Hot Lemony Beef Hoof Brew

  • 1 mug with a couple inches of water in the bottom
  • 1 Tablespoon Great Lakes Gelatin-from the red can or any other kind of quality gelatin.  Honestly though, don’t be a princess and expect a wide selection.  It is ground up animal bones, which is always fun to think about while you drink it.
  • Hot water
  • 1/2 Lemon
  • 1 tablespoon Coconut oil-Optional: use only when you’re feeling insufferable.  Which, for me, is a couple mornings a week.
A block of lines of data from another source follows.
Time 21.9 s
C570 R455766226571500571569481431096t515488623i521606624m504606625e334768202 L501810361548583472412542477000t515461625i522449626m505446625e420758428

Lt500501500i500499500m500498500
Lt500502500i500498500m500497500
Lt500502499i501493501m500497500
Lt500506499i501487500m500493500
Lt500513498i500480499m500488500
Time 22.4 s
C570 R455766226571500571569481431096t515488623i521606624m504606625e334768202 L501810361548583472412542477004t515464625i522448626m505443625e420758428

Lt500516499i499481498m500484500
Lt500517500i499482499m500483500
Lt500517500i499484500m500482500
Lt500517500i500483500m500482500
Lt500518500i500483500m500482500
Okay,  take the gelatin and sprinkle it over the water in the mug.  Let it bloom while you boil the water and cut the lemon.  Once the water has been absorbed by the gelatin, and there is a nice little goo puddle in the glass, pour in the hot water.  Then squeeze in the lemon juice with one of those contraptions bartenders use to make mojitos.  Decide if you feel extra special and add the coconut oil accordingly.  Give it a nice stir, and viola- hot lemony beef hoof brew.

It tastes gamey and sour, but it makes me feel like Gwyneth Paltrow.